Methylprednisolone Pediatric Dose — Asthma & Respiratory

Methylprednisolone is a synthetic corticosteroid that exerts potent anti-inflammatory effects by suppressing cytokine release, reducing airway edema, and restoring beta-adrenergic receptor responsiveness. It is indicated for the management of moderate-to-severe acute asthma exacerbations in pediatric patients requiring intravenous therapy. Its rapid onset and reliable bioavailability make it a preferred agent in the inpatient and emergency setting.

Pediatric Dosing

The recommended intravenous regimen consists of a loading dose followed by scheduled maintenance dosing:

  • Loading dose: 2 mg/kg IV
  • Maintenance dose: 0.5 mg/kg/dose IV every 6 hours
  • Maximum: 60 mg/dose every 12 hours

For a 20 kg child: Loading dose = 20 × 2 mg/kg = 40 mg IV; Maintenance = 20 × 0.5 mg/kg = 10 mg IV every 6 hours. For larger patients, apply the stated maximum of 60 mg/dose every 12 hours as the ceiling; consult institutional protocol for transition timing from IV to oral therapy.

Indications and Clinical Context

Intravenous methylprednisolone is indicated for pediatric patients presenting with acute asthma exacerbations who are unable to tolerate or are unlikely to adequately absorb oral corticosteroids, including those with significant respiratory distress, vomiting, or who require hospital admission. Systemic corticosteroids are a cornerstone of moderate-to-severe asthma management per PALS and NAEPP guidelines, reducing airway inflammation, decreasing the rate of hospitalization, and shortening the duration of exacerbations when initiated early.

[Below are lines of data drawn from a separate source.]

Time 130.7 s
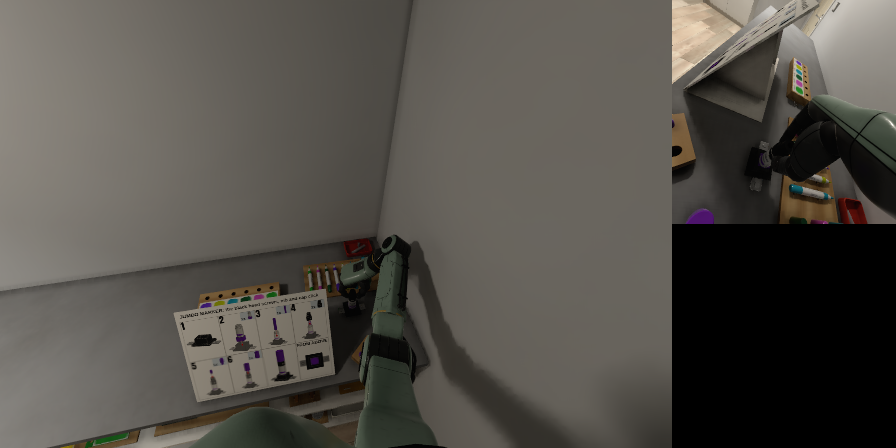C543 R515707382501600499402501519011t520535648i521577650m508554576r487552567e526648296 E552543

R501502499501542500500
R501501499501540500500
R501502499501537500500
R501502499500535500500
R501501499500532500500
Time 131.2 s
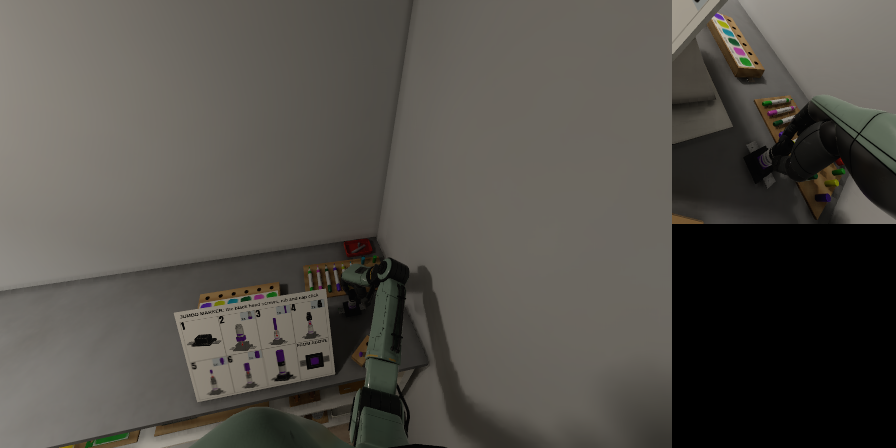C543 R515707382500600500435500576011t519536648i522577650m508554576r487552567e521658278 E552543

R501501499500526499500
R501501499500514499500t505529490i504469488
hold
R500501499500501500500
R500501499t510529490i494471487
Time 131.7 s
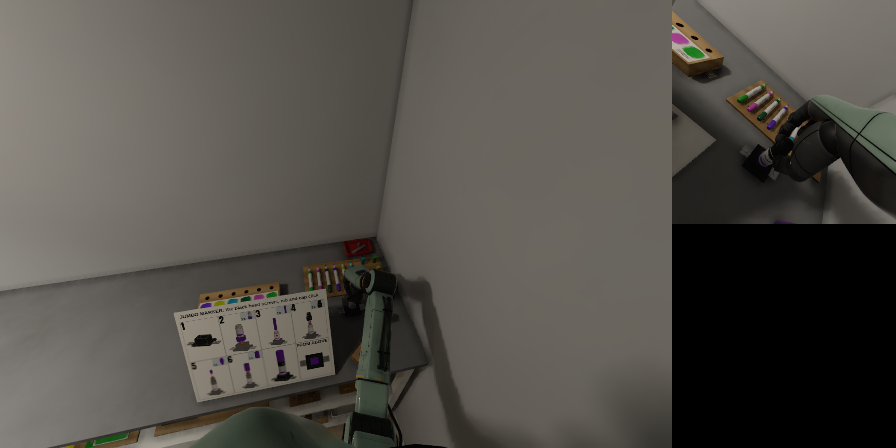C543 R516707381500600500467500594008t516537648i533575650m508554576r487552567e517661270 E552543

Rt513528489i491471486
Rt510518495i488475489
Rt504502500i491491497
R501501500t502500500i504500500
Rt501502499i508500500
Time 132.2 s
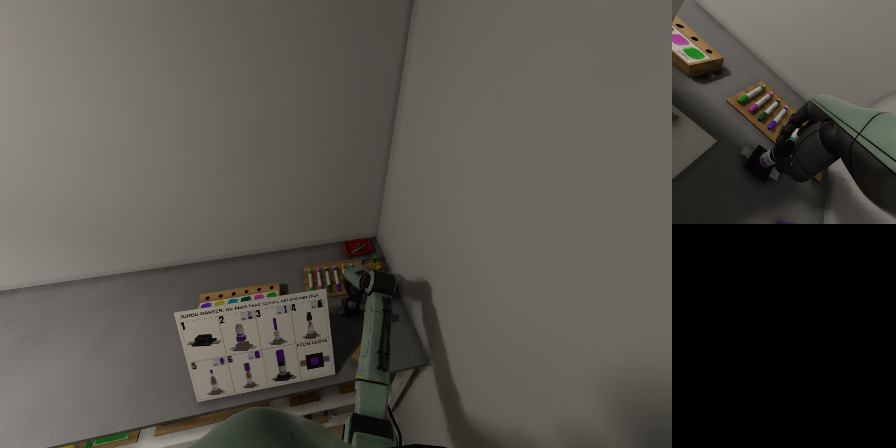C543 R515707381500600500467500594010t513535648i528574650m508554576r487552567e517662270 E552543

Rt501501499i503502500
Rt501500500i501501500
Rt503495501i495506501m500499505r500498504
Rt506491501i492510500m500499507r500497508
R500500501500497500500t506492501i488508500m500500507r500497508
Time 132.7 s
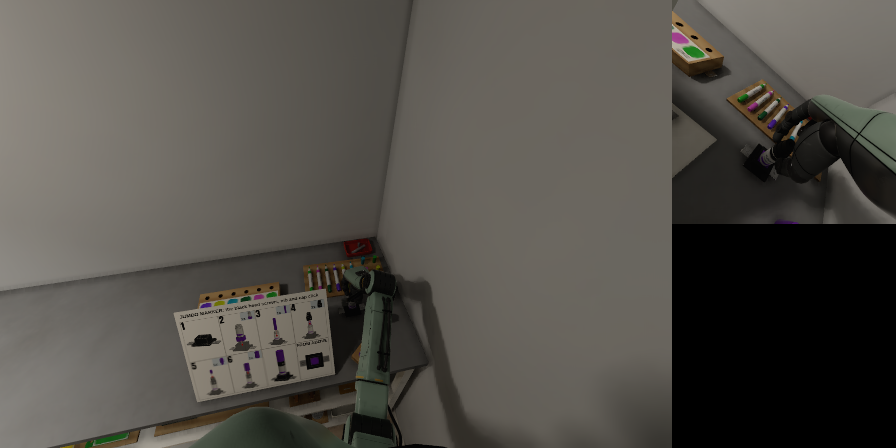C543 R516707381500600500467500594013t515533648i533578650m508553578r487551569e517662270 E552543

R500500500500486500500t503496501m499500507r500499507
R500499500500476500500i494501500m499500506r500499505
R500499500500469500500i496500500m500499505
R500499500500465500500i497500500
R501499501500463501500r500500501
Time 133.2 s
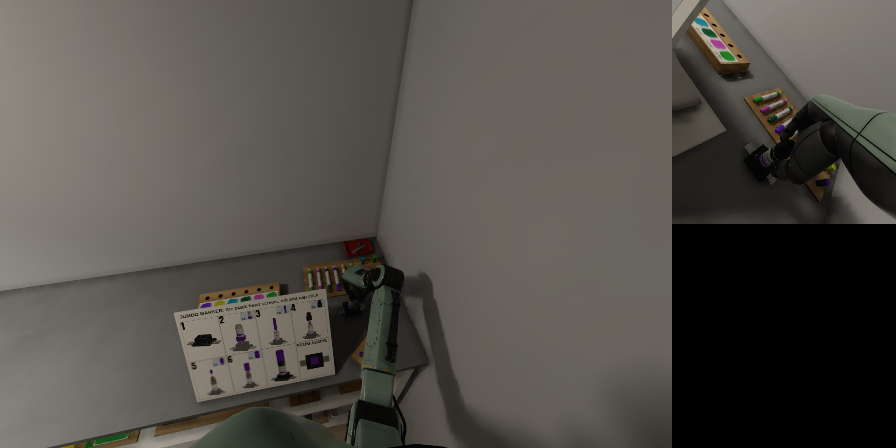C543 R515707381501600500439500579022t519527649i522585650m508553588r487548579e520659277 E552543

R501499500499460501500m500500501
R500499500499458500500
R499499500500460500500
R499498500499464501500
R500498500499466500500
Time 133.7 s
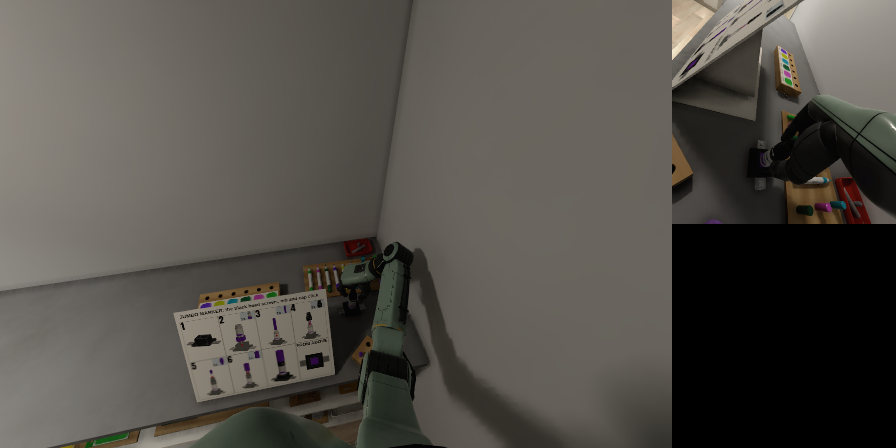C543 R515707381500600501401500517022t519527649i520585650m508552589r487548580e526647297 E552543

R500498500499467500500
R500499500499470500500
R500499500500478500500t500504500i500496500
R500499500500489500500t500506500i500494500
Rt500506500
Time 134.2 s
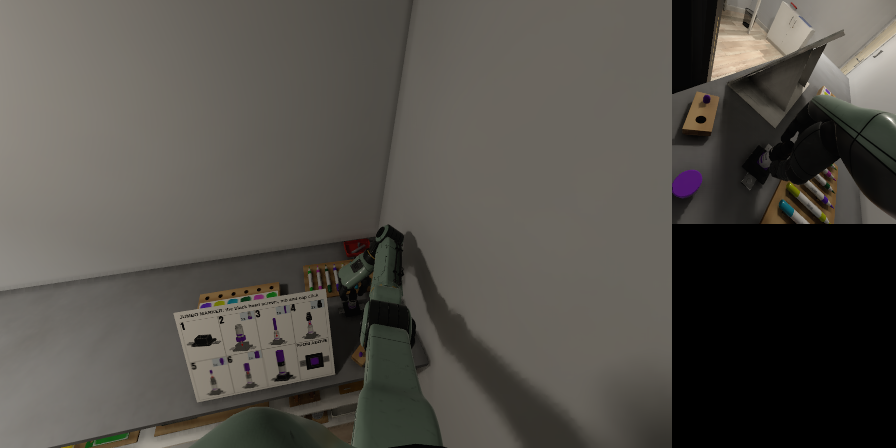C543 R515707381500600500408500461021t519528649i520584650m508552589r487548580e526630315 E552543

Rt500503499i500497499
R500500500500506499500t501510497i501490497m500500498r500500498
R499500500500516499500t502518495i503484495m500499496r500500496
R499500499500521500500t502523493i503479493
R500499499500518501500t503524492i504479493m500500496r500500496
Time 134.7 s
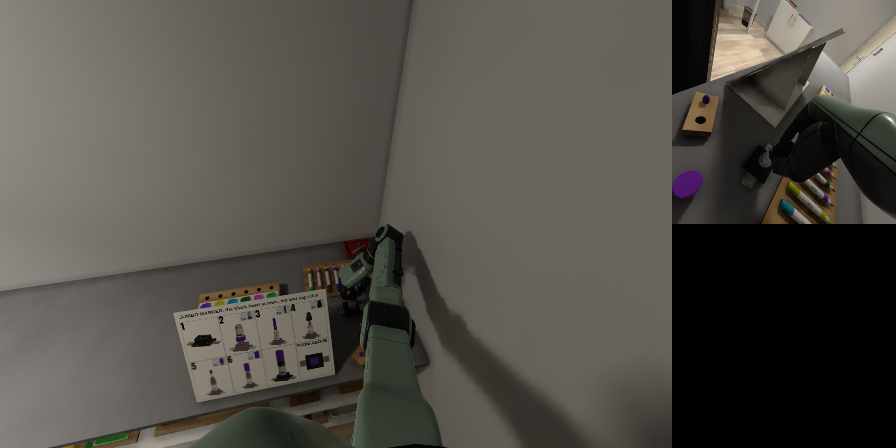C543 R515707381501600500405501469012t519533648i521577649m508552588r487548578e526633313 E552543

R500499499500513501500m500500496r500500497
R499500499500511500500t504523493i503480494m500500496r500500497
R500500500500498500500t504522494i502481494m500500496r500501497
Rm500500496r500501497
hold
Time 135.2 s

This IV regimen with a loading dose is typically reserved for patients admitted to the emergency department, general inpatient unit, or PICU where intravenous access is established and close monitoring is available. Transition to oral prednisolone or prednisone should be considered as the patient’s clinical status improves.

Administration and Monitoring

Methylprednisolone should be administered intravenously as a slow IV push or short infusion over 15–30 minutes to minimize adverse effects such as transient hypotension or bradycardia. The loading dose of 2 mg/kg IV should be given as a single dose, followed by maintenance dosing of 0.5 mg/kg IV every 6 hours, not exceeding 60 mg/dose every 12 hours.

  • Route: IV preferred; IO acceptable in resuscitation scenarios
  • Monitor: Blood glucose (hyperglycemia is common), blood pressure, electrolytes, and signs of infection
  • Caution: Use with care in patients with active untreated infections, poorly controlled diabetes, or known hypersensitivity to methylprednisolone
  • Max dose: 60 mg/dose every 12 hours per source description
  • For dosing beyond initial stabilization or prolonged courses, consult institutional protocol

Disclaimer: This article is an educational reference summarizing standard pediatric dosing values. It is not a substitute for clinical judgment. Always verify doses against institutional protocols, the current edition of authoritative references (e.g., Lexicomp, Harriet Lane Handbook, PALS guidelines), the patient’s accurate weight, and any patient-specific factors (renal/hepatic function, allergies, comedications) before administration.